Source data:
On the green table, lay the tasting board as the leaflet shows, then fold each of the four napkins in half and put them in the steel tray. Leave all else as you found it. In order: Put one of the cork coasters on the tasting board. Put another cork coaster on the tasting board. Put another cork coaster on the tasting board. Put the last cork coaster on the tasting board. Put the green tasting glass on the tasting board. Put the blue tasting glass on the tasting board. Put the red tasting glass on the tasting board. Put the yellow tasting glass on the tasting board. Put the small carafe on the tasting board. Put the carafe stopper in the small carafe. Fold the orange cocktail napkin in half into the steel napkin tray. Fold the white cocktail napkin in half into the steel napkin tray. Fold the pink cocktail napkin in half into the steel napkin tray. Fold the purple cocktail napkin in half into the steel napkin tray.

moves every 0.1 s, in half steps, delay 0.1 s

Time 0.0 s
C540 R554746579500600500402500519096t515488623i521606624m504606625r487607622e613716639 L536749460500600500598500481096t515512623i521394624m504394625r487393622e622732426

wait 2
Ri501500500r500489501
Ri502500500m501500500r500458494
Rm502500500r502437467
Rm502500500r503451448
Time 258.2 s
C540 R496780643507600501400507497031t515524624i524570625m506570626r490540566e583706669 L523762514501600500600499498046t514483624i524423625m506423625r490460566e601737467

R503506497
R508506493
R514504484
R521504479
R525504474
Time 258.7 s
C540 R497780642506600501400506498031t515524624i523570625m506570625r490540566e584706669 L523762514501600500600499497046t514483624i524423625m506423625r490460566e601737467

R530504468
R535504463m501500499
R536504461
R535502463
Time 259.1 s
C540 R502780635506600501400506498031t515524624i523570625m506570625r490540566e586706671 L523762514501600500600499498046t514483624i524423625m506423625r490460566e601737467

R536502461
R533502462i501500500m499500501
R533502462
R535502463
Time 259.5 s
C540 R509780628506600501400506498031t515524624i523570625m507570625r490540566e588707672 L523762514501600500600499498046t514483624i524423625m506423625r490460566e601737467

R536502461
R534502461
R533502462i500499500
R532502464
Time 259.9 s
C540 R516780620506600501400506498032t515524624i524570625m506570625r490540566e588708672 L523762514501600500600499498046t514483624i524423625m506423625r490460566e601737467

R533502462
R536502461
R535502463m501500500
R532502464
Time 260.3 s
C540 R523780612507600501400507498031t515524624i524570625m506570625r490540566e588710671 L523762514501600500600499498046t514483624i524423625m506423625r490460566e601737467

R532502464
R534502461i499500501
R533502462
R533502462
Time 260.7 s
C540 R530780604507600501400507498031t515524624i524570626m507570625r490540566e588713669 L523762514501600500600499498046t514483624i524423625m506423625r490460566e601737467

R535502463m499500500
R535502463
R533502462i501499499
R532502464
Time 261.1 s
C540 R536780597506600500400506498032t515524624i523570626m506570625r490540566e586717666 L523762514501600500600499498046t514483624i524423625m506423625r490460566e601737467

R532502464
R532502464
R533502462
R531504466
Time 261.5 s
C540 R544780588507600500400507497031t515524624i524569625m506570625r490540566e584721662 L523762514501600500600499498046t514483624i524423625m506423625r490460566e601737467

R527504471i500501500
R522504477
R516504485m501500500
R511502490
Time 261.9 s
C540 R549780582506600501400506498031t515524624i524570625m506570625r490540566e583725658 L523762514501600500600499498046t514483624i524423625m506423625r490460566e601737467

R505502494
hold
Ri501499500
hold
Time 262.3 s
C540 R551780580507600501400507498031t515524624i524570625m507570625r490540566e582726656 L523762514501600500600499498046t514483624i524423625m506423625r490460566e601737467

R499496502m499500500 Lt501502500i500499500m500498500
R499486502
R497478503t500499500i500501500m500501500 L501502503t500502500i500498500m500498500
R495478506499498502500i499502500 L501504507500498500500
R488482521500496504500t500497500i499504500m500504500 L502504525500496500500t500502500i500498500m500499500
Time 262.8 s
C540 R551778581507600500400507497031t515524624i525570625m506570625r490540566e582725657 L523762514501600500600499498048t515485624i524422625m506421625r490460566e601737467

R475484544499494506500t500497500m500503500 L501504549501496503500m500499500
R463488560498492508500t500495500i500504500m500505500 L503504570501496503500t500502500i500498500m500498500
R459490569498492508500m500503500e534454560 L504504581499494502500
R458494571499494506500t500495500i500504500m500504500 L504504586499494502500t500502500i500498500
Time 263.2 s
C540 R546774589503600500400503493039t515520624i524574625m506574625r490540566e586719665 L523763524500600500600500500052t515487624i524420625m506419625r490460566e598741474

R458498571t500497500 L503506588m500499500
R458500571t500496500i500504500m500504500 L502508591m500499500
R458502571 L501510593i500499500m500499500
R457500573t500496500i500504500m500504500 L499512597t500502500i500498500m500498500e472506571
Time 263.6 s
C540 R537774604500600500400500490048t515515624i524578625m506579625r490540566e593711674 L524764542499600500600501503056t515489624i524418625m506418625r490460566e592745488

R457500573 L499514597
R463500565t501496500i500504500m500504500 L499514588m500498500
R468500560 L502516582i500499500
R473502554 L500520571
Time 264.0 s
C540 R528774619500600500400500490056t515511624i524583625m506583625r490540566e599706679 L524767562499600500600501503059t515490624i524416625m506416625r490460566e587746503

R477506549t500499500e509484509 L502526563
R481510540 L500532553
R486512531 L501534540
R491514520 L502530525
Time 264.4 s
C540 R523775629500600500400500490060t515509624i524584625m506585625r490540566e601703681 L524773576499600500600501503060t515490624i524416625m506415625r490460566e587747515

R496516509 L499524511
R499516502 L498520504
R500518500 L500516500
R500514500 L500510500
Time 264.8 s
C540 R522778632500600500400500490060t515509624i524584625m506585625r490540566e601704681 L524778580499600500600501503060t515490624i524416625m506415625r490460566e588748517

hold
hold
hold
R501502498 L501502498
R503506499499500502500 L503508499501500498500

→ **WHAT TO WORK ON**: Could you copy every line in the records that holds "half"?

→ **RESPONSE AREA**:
On the green table, lay the tasting board as the leaflet shows, then fold each of the four napkins in half and put them in the steel tray. Leave all else as you found it. In order: Put one of the cork coasters on the tasting board. Put another cork coaster on the tasting board. Put another cork coaster on the tasting board. Put the last cork coaster on the tasting board. Put the green tasting glass on the tasting board. Put the blue tasting glass on the tasting board. Put the red tasting glass on the tasting board. Put the yellow tasting glass on the tasting board. Put the small carafe on the tasting board. Put the carafe stopper in the small carafe. Fold the orange cocktail napkin in half into the steel napkin tray. Fold the white cocktail napkin in half into the steel napkin tray. Fold the pink cocktail napkin in half into the steel napkin tray. Fold the purple cocktail napkin in half into the steel napkin tray.
moves every 0.1 s, in half steps, delay 0.1 s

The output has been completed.